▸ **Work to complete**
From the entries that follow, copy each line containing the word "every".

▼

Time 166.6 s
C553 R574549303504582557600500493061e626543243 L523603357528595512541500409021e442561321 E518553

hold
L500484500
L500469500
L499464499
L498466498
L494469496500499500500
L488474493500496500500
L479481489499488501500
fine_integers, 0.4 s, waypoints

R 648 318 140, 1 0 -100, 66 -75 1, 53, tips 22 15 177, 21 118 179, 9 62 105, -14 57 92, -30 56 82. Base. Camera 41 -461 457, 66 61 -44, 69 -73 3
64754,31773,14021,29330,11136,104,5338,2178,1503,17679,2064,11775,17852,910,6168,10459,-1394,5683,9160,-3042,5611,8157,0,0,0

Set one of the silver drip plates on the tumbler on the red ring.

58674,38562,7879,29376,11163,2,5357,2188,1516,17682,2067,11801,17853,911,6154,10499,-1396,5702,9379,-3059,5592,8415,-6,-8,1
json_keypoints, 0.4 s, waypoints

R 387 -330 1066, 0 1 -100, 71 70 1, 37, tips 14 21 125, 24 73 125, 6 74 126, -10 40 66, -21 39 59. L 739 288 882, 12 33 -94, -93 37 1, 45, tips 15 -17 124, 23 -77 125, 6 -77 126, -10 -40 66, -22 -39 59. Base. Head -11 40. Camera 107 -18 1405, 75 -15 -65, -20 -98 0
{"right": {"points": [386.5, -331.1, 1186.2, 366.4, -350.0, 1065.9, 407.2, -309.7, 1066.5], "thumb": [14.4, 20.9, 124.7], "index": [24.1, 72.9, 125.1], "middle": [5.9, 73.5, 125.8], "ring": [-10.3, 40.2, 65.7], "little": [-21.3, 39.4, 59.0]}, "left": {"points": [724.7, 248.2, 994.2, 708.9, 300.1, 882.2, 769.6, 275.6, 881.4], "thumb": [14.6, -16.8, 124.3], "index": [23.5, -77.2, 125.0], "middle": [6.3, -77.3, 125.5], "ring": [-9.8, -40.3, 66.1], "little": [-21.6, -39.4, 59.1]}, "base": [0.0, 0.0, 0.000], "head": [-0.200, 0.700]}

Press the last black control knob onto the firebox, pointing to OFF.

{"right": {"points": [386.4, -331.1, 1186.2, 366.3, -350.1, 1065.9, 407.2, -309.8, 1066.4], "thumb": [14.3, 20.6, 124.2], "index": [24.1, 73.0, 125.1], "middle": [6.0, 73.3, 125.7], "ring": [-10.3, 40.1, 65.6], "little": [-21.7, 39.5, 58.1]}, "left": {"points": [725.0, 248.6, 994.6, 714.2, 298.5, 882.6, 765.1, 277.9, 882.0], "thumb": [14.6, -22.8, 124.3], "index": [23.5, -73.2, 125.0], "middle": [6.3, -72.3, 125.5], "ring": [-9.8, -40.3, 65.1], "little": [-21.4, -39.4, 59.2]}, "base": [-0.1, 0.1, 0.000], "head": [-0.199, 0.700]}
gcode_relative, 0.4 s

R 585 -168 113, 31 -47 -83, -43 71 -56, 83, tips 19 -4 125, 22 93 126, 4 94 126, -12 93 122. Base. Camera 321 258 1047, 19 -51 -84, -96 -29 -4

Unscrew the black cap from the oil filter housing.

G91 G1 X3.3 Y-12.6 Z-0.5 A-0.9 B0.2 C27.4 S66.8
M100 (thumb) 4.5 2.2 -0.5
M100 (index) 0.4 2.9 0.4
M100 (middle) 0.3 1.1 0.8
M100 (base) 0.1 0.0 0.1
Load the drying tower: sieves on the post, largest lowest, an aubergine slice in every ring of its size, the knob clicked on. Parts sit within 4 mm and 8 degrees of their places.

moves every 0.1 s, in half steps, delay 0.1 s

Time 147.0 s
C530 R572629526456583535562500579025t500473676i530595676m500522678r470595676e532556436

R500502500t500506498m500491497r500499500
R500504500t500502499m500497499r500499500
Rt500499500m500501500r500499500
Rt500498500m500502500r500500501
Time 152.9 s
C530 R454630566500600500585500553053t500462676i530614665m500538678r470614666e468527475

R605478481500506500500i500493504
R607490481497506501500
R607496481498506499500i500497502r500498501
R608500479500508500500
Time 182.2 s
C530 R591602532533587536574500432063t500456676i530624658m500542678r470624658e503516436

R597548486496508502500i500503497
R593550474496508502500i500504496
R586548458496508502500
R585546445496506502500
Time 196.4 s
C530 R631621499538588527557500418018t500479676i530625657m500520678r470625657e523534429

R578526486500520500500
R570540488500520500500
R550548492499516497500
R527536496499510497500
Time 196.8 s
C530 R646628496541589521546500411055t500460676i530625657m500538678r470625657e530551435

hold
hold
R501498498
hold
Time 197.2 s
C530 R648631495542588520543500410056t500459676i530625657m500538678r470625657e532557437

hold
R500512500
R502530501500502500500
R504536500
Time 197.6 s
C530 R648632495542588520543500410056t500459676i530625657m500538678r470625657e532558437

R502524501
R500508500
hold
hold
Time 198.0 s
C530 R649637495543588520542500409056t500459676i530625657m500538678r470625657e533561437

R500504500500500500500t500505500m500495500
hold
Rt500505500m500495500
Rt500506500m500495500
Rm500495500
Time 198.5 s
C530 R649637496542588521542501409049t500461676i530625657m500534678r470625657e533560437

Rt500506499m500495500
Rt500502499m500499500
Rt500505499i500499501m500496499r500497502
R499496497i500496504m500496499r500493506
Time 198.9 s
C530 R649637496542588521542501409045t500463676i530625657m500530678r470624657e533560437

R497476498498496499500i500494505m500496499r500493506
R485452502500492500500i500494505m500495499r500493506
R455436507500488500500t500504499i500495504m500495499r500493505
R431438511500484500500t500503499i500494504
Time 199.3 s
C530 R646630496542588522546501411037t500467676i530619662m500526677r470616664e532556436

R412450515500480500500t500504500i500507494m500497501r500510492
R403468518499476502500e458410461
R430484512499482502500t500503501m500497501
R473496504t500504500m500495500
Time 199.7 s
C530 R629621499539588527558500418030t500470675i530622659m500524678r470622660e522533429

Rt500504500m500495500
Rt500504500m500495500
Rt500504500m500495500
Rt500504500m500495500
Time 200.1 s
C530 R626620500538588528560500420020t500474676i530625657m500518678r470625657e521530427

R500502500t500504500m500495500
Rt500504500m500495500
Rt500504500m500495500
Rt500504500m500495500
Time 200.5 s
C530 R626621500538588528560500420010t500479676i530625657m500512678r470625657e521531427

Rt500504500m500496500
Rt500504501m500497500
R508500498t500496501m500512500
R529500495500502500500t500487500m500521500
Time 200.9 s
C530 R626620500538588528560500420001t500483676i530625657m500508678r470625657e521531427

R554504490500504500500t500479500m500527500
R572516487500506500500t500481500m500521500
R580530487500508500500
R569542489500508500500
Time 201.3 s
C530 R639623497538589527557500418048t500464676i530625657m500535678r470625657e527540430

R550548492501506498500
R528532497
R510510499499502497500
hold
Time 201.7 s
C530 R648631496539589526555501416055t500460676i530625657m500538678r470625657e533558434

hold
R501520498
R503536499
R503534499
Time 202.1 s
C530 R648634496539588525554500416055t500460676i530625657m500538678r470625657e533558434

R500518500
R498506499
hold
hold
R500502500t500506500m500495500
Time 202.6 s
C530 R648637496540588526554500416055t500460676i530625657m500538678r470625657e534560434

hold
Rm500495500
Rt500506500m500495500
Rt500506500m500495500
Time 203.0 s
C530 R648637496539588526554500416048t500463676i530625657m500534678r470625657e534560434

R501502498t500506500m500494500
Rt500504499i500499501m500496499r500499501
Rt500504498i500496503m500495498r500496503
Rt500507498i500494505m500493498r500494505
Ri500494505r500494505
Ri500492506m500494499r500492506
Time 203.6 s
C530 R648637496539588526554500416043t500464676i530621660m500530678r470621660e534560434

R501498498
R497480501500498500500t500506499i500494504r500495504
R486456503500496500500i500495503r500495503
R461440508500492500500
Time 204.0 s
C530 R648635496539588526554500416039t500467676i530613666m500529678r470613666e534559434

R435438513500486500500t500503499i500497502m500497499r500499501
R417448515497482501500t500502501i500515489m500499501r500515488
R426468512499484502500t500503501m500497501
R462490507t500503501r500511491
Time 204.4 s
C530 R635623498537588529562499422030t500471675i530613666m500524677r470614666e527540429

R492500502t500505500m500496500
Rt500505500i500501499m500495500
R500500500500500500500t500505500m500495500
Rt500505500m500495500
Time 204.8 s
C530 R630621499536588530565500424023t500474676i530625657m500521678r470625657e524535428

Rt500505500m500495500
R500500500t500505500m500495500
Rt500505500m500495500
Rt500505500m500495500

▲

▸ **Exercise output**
Load the drying tower: sieves on the post, largest lowest, an aubergine slice in every ring of its size, the knob clicked on. Parts sit within 4 mm and 8 degrees of their places.
moves every 0.1 s, in half steps, delay 0.1 s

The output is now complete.